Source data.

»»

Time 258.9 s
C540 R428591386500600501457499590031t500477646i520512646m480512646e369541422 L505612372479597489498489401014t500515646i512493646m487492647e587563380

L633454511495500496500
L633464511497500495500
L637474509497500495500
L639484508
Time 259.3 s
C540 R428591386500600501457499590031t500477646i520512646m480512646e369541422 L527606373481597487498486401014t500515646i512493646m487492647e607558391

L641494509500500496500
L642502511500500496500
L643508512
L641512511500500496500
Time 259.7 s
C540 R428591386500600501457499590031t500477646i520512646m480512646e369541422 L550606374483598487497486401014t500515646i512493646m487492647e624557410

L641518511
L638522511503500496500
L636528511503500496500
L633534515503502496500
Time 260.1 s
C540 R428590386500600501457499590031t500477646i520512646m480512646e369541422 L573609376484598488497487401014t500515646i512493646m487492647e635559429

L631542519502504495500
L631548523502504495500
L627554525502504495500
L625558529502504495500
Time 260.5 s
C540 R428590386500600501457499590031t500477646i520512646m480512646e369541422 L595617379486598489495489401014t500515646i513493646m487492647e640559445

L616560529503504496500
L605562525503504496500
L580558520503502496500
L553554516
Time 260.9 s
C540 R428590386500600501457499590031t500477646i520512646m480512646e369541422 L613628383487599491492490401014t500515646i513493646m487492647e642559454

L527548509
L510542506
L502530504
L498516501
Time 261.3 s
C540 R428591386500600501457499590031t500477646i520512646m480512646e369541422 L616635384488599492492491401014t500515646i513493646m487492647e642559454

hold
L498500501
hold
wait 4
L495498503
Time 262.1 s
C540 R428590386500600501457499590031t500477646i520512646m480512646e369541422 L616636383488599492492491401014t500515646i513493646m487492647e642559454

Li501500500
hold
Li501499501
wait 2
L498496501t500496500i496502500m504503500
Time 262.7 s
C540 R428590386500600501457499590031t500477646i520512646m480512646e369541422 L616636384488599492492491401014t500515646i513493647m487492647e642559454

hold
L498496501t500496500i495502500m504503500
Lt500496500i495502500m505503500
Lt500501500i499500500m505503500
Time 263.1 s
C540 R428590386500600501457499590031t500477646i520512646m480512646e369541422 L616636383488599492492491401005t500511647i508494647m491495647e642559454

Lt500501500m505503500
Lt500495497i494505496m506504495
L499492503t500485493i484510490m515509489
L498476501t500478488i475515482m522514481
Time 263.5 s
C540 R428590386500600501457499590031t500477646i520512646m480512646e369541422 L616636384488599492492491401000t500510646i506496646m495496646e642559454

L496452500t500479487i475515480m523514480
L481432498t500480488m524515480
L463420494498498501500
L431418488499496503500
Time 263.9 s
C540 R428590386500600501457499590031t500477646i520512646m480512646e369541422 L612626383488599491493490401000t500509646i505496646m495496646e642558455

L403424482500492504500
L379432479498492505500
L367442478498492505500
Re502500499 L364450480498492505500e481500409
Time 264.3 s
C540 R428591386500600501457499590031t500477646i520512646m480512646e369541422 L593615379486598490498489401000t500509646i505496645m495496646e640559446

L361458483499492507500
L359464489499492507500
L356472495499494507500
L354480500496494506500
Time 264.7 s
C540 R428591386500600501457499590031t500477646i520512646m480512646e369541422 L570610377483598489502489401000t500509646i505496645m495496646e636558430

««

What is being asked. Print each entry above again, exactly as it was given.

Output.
Time 258.9 s
C540 R428591386500600501457499590031t500477646i520512646m480512646e369541422 L505612372479597489498489401014t500515646i512493646m487492647e587563380

L633454511495500496500
L633464511497500495500
L637474509497500495500
L639484508
Time 259.3 s
C540 R428591386500600501457499590031t500477646i520512646m480512646e369541422 L527606373481597487498486401014t500515646i512493646m487492647e607558391

L641494509500500496500
L642502511500500496500
L643508512
L641512511500500496500
Time 259.7 s
C540 R428591386500600501457499590031t500477646i520512646m480512646e369541422 L550606374483598487497486401014t500515646i512493646m487492647e624557410

L641518511
L638522511503500496500
L636528511503500496500
L633534515503502496500
Time 260.1 s
C540 R428590386500600501457499590031t500477646i520512646m480512646e369541422 L573609376484598488497487401014t500515646i512493646m487492647e635559429

L631542519502504495500
L631548523502504495500
L627554525502504495500
L625558529502504495500
Time 260.5 s
C540 R428590386500600501457499590031t500477646i520512646m480512646e369541422 L595617379486598489495489401014t500515646i513493646m487492647e640559445

L616560529503504496500
L605562525503504496500
L580558520503502496500
L553554516
Time 260.9 s
C540 R428590386500600501457499590031t500477646i520512646m480512646e369541422 L613628383487599491492490401014t500515646i513493646m487492647e642559454

L527548509
L510542506
L502530504
L498516501
Time 261.3 s
C540 R428591386500600501457499590031t500477646i520512646m480512646e369541422 L616635384488599492492491401014t500515646i513493646m487492647e642559454

hold
L498500501
hold
wait 4
L495498503
Time 262.1 s
C540 R428590386500600501457499590031t500477646i520512646m480512646e369541422 L616636383488599492492491401014t500515646i513493646m487492647e642559454

Li501500500
hold
Li501499501
wait 2
L498496501t500496500i496502500m504503500
Time 262.7 s
C540 R428590386500600501457499590031t500477646i520512646m480512646e369541422 L616636384488599492492491401014t500515646i513493647m487492647e642559454

hold
L498496501t500496500i495502500m504503500
Lt500496500i495502500m505503500
Lt500501500i499500500m505503500
Time 263.1 s
C540 R428590386500600501457499590031t500477646i520512646m480512646e369541422 L616636383488599492492491401005t500511647i508494647m491495647e642559454

Lt500501500m505503500
Lt500495497i494505496m506504495
L499492503t500485493i484510490m515509489
L498476501t500478488i475515482m522514481
Time 263.5 s
C540 R428590386500600501457499590031t500477646i520512646m480512646e369541422 L616636384488599492492491401000t500510646i506496646m495496646e642559454

L496452500t500479487i475515480m523514480
L481432498t500480488m524515480
L463420494498498501500
L431418488499496503500
Time 263.9 s
C540 R428590386500600501457499590031t500477646i520512646m480512646e369541422 L612626383488599491493490401000t500509646i505496646m495496646e642558455

L403424482500492504500
L379432479498492505500
L367442478498492505500
Re502500499 L364450480498492505500e481500409
Time 264.3 s
C540 R428591386500600501457499590031t500477646i520512646m480512646e369541422 L593615379486598490498489401000t500509646i505496645m495496646e640559446

L361458483499492507500
L359464489499492507500
L356472495499494507500
L354480500496494506500
Time 264.7 s
C540 R428591386500600501457499590031t500477646i520512646m480512646e369541422 L570610377483598489502489401000t500509646i505496645m495496646e636558430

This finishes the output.